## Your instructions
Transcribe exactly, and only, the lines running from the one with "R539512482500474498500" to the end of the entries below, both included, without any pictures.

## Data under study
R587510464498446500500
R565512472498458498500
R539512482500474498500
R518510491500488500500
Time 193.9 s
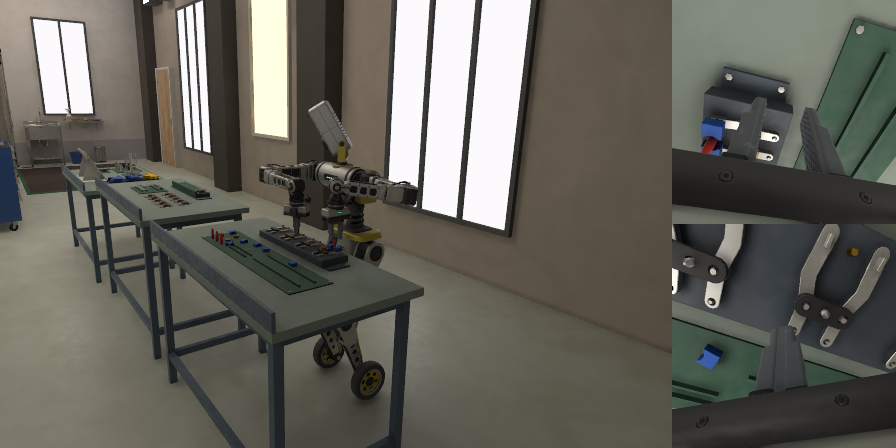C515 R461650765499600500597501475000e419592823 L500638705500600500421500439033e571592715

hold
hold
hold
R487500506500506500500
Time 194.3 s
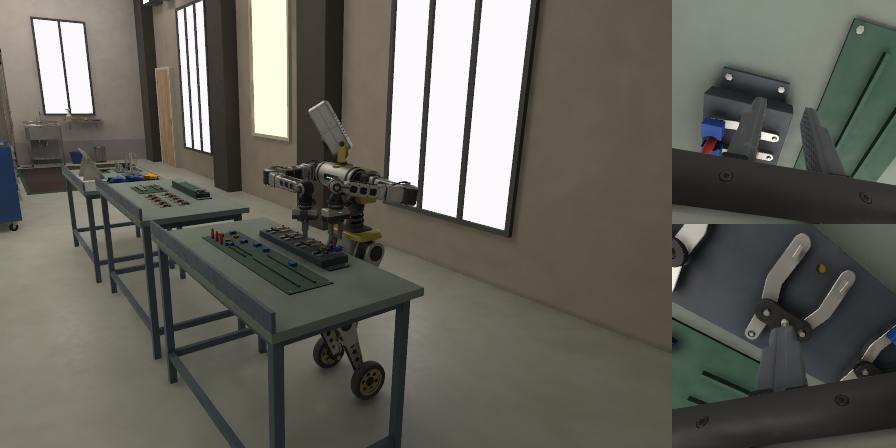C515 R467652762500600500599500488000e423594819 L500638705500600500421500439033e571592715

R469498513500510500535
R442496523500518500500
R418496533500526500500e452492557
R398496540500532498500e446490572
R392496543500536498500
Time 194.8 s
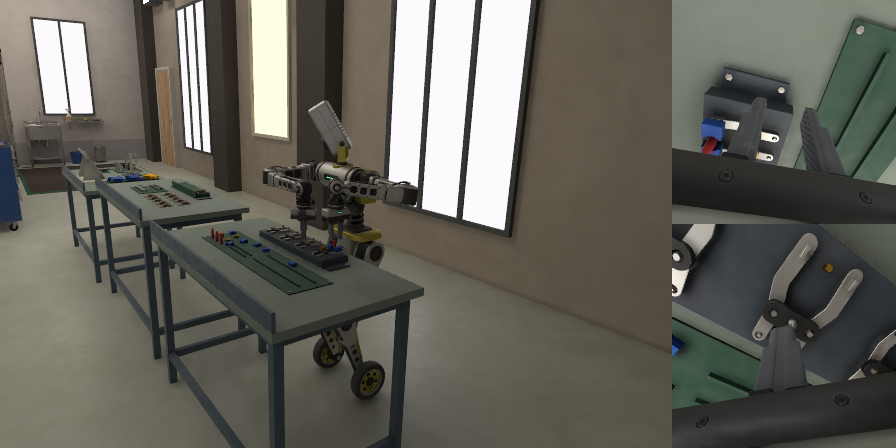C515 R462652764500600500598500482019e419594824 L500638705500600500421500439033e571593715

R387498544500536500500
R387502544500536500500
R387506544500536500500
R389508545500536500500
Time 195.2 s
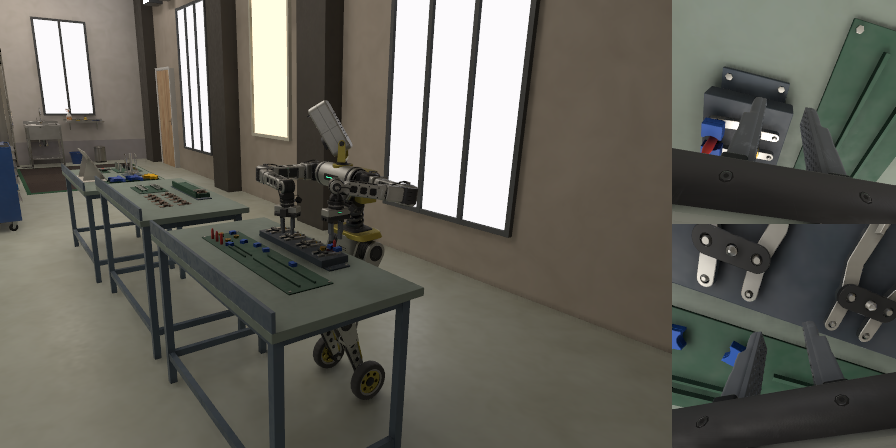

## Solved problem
R539512482500474498500
R518510491500488500500
Time 193.9 s
C515 R461650765499600500597501475000e419592823 L500638705500600500421500439033e571592715

hold
hold
hold
R487500506500506500500
Time 194.3 s
C515 R467652762500600500599500488000e423594819 L500638705500600500421500439033e571592715

R469498513500510500535
R442496523500518500500
R418496533500526500500e452492557
R398496540500532498500e446490572
R392496543500536498500
Time 194.8 s
C515 R462652764500600500598500482019e419594824 L500638705500600500421500439033e571593715

R387498544500536500500
R387502544500536500500
R387506544500536500500
R389508545500536500500
Time 195.2 s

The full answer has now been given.